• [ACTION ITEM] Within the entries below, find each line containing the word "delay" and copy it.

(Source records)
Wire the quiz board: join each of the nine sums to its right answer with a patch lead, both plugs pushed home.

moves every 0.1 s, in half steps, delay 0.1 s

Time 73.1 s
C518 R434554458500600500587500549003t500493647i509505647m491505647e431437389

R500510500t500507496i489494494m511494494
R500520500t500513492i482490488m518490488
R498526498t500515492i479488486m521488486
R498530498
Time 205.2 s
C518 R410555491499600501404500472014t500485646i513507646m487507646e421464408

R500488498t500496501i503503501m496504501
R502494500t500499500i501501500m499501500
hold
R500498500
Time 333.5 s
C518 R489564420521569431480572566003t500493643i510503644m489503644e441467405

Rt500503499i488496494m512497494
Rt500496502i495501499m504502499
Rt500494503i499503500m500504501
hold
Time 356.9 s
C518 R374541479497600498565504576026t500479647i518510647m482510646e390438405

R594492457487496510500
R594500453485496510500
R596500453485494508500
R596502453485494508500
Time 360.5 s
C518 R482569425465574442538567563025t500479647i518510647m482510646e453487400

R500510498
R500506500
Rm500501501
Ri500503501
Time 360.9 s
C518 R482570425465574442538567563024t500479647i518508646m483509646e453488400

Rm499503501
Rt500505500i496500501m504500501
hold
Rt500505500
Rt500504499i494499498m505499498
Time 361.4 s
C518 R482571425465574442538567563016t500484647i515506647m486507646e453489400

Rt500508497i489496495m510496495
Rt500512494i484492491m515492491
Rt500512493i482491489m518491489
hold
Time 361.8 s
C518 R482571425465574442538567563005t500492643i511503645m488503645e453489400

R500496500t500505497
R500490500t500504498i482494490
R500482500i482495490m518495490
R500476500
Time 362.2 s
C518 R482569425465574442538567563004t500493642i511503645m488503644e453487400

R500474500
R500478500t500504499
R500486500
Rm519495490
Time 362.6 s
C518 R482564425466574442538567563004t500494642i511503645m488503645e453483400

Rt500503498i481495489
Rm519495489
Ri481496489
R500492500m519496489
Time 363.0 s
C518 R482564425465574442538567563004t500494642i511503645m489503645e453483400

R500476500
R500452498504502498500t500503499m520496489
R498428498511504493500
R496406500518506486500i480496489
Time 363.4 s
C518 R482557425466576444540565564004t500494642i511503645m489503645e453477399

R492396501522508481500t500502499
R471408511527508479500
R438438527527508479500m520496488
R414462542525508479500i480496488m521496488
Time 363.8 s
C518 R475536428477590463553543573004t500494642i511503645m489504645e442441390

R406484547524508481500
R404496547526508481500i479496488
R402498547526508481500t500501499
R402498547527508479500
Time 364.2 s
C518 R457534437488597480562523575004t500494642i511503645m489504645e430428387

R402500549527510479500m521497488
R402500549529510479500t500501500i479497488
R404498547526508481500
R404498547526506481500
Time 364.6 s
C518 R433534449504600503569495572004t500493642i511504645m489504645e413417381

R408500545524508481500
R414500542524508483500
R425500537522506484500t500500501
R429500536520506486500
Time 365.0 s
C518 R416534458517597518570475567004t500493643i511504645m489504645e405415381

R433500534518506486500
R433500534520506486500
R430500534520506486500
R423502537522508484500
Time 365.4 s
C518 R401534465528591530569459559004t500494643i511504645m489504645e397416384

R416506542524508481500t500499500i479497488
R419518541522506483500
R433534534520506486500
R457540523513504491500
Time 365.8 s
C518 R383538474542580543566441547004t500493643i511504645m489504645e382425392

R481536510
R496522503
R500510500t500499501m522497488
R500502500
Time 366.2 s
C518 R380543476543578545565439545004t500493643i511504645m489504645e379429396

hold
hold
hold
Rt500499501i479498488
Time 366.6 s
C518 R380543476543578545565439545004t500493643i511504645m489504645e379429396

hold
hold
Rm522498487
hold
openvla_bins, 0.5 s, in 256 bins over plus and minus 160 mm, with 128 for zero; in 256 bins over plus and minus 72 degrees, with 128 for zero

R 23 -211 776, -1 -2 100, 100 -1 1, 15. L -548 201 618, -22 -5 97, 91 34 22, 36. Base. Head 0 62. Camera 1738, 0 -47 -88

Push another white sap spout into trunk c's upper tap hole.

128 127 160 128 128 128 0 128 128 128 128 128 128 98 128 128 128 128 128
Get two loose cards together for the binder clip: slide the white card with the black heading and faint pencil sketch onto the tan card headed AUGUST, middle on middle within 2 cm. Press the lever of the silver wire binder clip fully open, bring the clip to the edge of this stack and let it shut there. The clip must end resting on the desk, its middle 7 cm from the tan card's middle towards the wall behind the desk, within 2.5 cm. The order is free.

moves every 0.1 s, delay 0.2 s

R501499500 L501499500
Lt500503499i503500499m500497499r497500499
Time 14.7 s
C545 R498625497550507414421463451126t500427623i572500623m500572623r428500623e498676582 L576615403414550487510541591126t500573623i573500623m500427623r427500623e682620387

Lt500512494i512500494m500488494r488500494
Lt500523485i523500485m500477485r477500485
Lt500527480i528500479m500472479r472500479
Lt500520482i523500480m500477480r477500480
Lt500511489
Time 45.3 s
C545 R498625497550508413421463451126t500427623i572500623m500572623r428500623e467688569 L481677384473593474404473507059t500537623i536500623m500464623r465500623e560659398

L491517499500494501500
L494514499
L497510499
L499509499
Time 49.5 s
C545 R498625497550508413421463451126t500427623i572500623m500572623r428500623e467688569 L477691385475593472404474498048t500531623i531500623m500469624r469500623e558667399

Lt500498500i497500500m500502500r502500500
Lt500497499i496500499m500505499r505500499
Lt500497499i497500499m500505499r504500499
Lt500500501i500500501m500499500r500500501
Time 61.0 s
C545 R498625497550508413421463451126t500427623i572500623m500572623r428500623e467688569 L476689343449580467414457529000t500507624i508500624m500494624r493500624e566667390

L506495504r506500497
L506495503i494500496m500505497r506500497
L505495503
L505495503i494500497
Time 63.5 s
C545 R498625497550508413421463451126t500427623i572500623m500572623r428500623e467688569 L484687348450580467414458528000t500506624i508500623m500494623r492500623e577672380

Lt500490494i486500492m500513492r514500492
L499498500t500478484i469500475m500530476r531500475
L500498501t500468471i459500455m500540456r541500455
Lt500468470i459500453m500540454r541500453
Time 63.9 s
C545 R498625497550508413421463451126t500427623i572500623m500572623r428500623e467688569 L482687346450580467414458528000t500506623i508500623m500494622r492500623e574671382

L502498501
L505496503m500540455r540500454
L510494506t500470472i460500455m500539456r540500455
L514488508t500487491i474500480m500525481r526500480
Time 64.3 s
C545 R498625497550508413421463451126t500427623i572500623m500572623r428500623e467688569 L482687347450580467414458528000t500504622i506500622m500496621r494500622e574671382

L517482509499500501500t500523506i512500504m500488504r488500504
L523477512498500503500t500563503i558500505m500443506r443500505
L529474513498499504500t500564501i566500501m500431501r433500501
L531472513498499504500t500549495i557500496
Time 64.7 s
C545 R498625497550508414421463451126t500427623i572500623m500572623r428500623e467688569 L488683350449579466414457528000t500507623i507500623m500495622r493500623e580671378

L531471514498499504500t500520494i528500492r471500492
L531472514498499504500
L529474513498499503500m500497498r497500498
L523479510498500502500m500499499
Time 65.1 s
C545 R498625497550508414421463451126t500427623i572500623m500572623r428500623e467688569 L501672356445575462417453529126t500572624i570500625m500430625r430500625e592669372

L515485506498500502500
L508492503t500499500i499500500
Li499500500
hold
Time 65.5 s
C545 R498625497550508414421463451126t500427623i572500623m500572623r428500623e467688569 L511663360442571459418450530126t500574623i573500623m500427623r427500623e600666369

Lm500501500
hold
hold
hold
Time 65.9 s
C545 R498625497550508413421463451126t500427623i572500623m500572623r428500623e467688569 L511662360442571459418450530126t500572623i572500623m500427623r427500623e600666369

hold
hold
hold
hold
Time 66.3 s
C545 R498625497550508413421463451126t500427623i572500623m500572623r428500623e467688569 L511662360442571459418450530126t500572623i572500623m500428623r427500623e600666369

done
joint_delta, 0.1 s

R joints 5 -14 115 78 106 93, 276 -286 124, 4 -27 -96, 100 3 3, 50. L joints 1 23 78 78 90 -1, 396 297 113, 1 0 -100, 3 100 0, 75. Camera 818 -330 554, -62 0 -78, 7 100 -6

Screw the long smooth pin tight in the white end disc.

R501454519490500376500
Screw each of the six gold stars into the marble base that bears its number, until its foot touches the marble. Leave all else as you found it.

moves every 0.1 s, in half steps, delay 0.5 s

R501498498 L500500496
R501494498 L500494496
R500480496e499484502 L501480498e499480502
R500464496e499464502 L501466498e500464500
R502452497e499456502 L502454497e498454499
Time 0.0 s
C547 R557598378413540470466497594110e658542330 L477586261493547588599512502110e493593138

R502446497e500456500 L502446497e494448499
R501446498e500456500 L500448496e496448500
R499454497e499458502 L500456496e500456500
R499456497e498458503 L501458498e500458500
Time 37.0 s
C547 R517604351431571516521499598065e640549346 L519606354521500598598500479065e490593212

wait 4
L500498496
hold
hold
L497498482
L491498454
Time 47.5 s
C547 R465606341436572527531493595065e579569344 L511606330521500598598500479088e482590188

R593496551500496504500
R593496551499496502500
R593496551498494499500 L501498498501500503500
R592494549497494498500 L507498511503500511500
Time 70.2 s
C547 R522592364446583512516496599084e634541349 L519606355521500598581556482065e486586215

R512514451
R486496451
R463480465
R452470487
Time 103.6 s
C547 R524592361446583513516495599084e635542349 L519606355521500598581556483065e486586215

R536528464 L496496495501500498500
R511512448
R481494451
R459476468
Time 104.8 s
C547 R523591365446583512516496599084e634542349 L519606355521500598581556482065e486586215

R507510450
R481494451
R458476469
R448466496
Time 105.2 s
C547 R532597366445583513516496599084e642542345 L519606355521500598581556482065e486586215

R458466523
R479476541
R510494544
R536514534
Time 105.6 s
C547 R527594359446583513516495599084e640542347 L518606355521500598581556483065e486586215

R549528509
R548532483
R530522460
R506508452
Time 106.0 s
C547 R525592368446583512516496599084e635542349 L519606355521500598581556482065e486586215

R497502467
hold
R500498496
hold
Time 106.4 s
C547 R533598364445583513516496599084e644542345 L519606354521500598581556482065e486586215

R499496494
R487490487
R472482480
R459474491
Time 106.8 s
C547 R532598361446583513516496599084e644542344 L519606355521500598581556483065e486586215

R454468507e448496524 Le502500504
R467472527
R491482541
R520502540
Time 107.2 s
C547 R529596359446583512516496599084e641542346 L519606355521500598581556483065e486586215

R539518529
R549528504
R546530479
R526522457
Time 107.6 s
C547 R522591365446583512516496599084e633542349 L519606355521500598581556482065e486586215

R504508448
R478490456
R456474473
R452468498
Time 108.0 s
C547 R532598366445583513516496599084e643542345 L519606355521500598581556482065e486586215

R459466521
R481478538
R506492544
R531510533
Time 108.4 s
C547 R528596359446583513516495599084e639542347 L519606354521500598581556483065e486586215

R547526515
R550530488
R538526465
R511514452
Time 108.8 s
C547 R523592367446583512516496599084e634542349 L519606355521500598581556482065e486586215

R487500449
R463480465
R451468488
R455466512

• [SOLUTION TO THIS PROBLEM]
moves every 0.1 s, in half steps, delay 0.1 s
moves every 0.1 s, delay 0.2 s
moves every 0.1 s, in half steps, delay 0.5 s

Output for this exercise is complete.